Additionally, we check if breadthComplete
is true when looking for our next
button.
Finally, the expandThread
method needs to pass an initial iter
parameter to
crawlThread
. Since expandThread
does load more replies, our initial number
is 1
:
export class TikTokVideoBehavior extends Behavior {
// ...
async* expandThread(item) {
const viewMore = xpathNode(Q.viewMoreReplies, item);
if (!viewMore) return;
await scrollAndClick(viewMore, 500);
yield this.getState("Expand thread", "expandedThreads");
yield* this.crawlThread(item, null, 1);
}
// ...
}
Congratulations! We've completed a working TikTok video behavior that iterates through each thread and their replies. The final code looks something like this:
import { Behavior } from "../lib/behavior";
import { iterChildMatches, scrollAndClick, waitUntilNode, xpathNode } from "../lib/utils";
const Q = {
commentListContainer: "//div[contains(@class, 'CommentListContainer')]",
commentItemContainer: "div[contains(@class, 'CommentItemContainer')]",
viewMoreReplies: ".//p[contains(@class, 'ReplyActionText')]",
viewMoreThread: ".//p[starts-with(@data-e2e, 'view-more') and string-length(text()) > 0]"
};
export const BREADTH_ALL = Symbol("BREADTH_ALL");
export class TikTokVideoBehavior extends Behavior {
static get name() {
return "TikTokVideo";
}
static isMatch() {
const pathRegex = /https:\/\/(www\.)?tiktok\.com\/@.+\/video\/\d+/;
return window.location.href.match(pathRegex);
}
constructor({ breadth = BREADTH_ALL }) {
super();
this.setOpts({ breadth });
}
breadthComplete(iter) {
const breadth = this.getOpt("breadth");
return breadth !== BREADTH_ALL && breadth <= iter;
}
async* crawlThread(parentNode, prev = null, iter = 0) {
const next = await waitUntilNode(Q.viewMoreThread, parentNode, prev);
if (!next || this.breadthComplete(iter)) return;
await scrollAndClick(next, 500);
yield this.getState("View more replies", "replies");
yield* this.crawlThread(parentNode, next, iter + 1);
}
async* expandThread(item) {
const viewMore = xpathNode(Q.viewMoreReplies, item);
if (!viewMore) return;
await scrollAndClick(viewMore, 500);
yield this.getState("Expand thread", "expandedThreads");
yield* this.crawlThread(item, null, 1);
}
async* [Symbol.asyncIterator]() {
const commentList = xpathNode(Q.commentListContainer);
const commentItems = iterChildMatches(Q.commentItemContainer, commentList);
for await (const item of commentItems) {
item.scrollIntoView(this.scrollOpts);
yield this.getState("View thread", "threads");
if (this.breadthComplete(0)) continue;
yield* this.expandThread(item);
}
yield "TikTok Video Behavior Complete";
}
}
In our first checkpoint we saw how to run our behavior on a webpage.

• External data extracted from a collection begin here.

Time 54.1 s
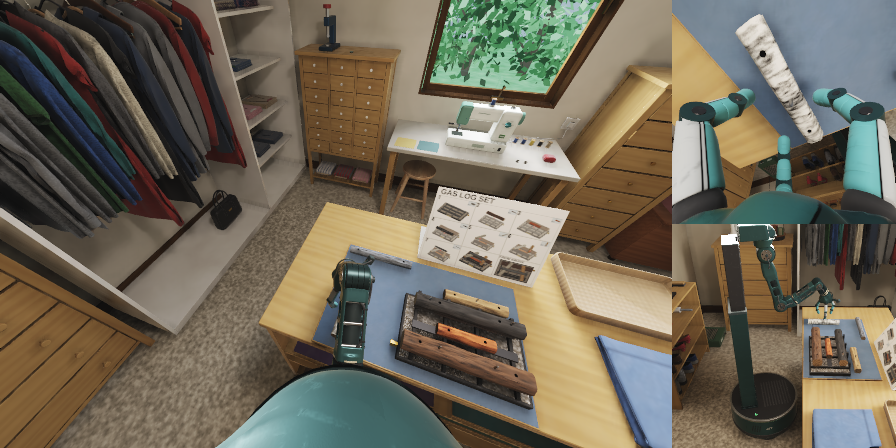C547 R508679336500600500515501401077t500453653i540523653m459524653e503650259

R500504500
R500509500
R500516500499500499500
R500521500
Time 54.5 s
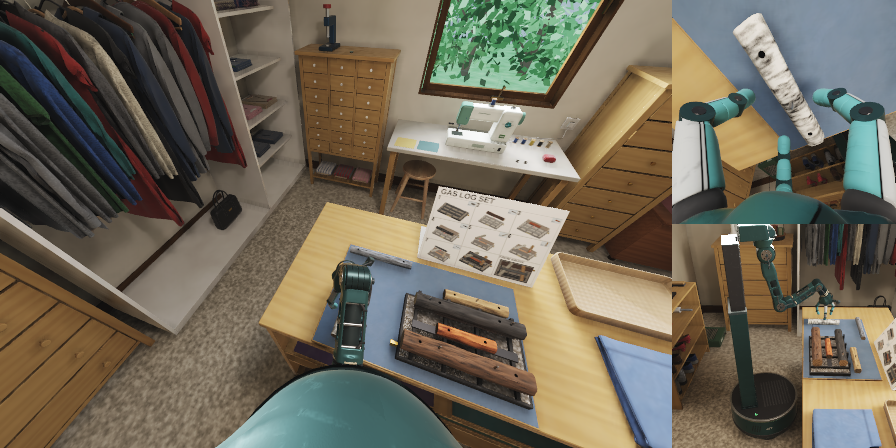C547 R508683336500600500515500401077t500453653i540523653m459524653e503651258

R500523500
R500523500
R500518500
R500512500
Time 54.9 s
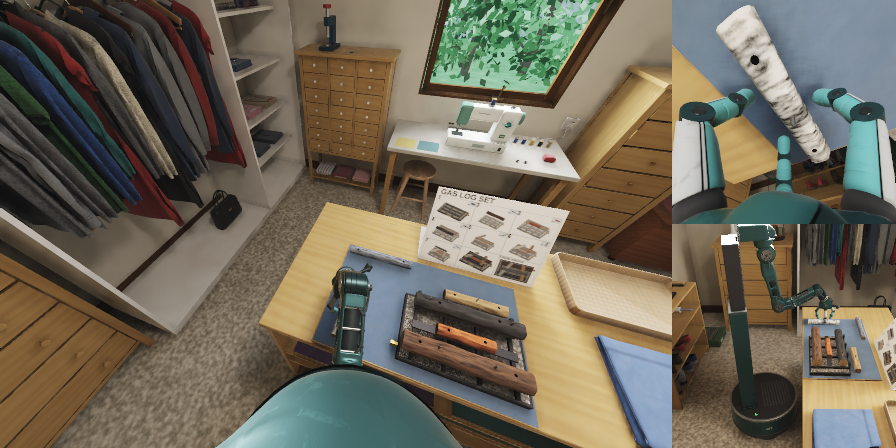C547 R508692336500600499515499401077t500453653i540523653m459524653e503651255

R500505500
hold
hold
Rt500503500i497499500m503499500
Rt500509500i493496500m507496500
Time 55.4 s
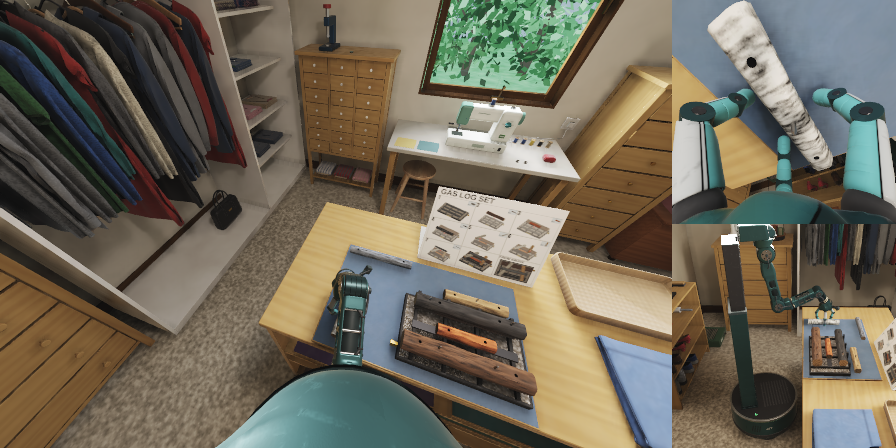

We can also
include our new breadth
option in this process in our console. To do so, we
pass an object instead of true
to the siteSpecific
option. We use the string
found in the static name
method to reference our class:
self.__bx_behaviors.run({
autofetch: false,
autoplay: false,
autoscroll: false,
siteSpecific: {
TikTokVideo: { breadth: 3 }
}
});
Running this code on a video page will now only expand threads three times before moving on to the next.